In addition, we investigated the mutational status of three major groups (CTNNB1 cluster, AXIN1 cluster and TP53 cluster) associated with CDRC expression in HCC. TP53 mutant tumors which had a high mutational burden were associated with high CDRC expression, with only 6.7% of cancers in the group exhibiting very low expression (group 3) being TP53 mutant. Genomic instability could be enhanced by TP53 mutant, which might lead to an increase DNA repair capacity. Furthermore, convincing evidence show that TP53 mutant proteins play an important gain-of-function role in promoting invasion and metastasis of tumors. Recent studies have indicated that genome-wide and cell type-specific alterations in miRNA expression during DNA damage response could be regulated by TP5342,43. In addition, TP53 mutation could affected the prognosis for patients with HCC in the total population from the TCGA dataset (data not shown), which was consistent with those from previous studies21,44. However, molecular classification by CDRC was the independent prognostic factor of HCC after adjusting TP53 mutation.
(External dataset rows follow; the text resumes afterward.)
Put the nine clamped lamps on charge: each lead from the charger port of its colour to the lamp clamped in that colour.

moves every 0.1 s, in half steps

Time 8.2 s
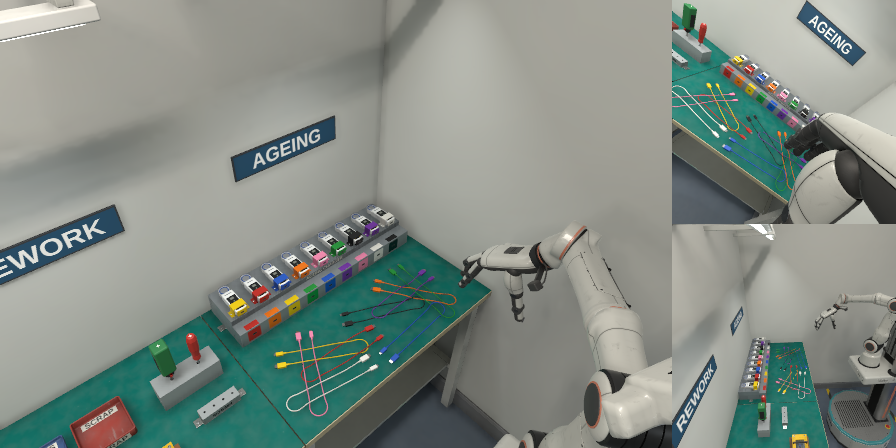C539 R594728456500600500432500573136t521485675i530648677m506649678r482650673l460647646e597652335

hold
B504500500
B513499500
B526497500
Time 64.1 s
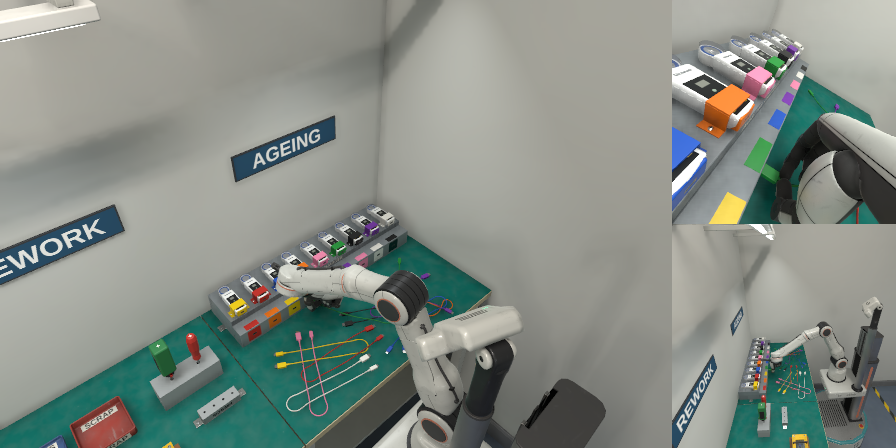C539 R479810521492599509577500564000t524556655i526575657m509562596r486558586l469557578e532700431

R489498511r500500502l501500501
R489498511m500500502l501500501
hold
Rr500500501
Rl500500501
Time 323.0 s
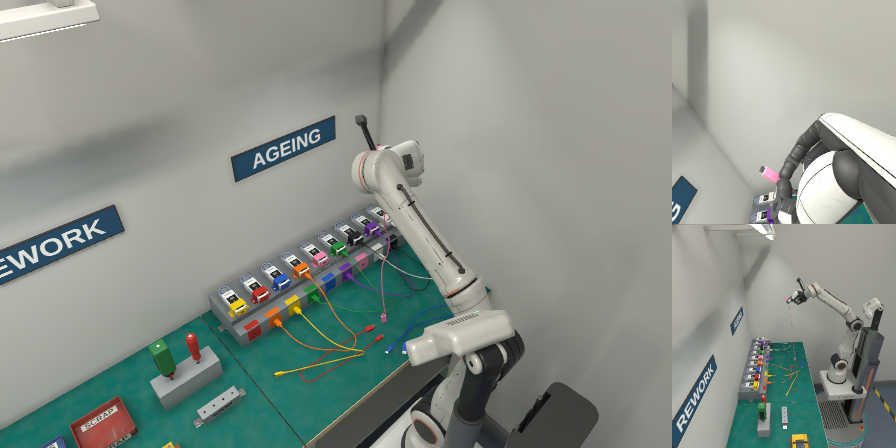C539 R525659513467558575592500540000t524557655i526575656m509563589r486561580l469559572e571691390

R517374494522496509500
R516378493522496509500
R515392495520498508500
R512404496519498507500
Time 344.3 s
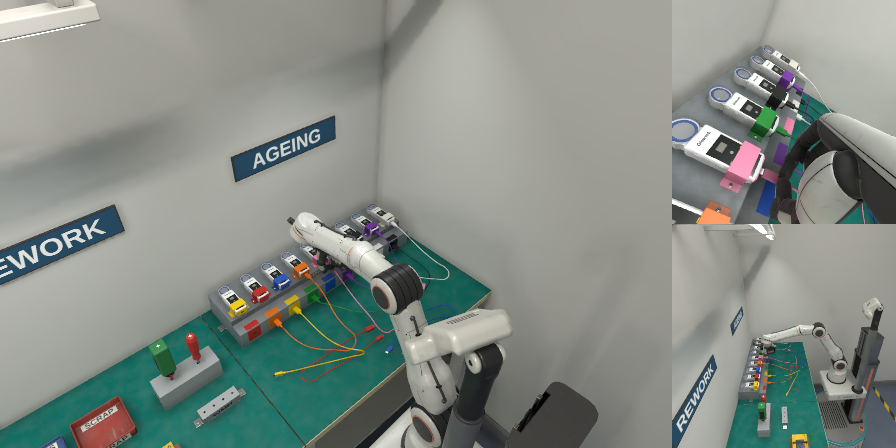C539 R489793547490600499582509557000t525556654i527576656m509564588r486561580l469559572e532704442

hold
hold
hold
CTNNB1 is a target for mutations when mismatch repair is impaired45. CTNNB1 mutation was significantly associated with lower CDRC expression, which designated a subset of low-grade, low-stage HCC and hence more favorable prognosis46. Our data complemented previous studies demonstrating widespread abnormalities of DNA repair response in mutational status of three major groups in HCC. Our findings indicated that methylation and copy number status of the CDRC also played an important role to regulate the gene expression.
Molecular characterization of HCC based on DNA repair gene expression would improve the prediction of the clinical outcome of HCC patients and selection of treatments for specific molecular subtypes of HCC. Nevertheless, our findings needed to be validated and further refined in a large prospective patient cohort. Furthermore, the efficacy of adjuvant therapies for HCC, such as chemotherapy, and/or molecular targeted therapies could be assessed in the context of specific molecular subgroups, as the response to different therapy modalities would likely differ.
Materials and Methods
Identification of initial DNA repair genes in HCC
Human DNA repair genes or genes in DNA repair pathways were extracted as initial genes13,18,19. Molecular network pathway analysis was used for expanding the gene list, by which further molecules and genes with known genetic, pathway and functional associations with our initial genes could be revealed. Finally, the genes that were relevant to the HCC were screened for inclusion into our final gene list (Supplementary Table S1).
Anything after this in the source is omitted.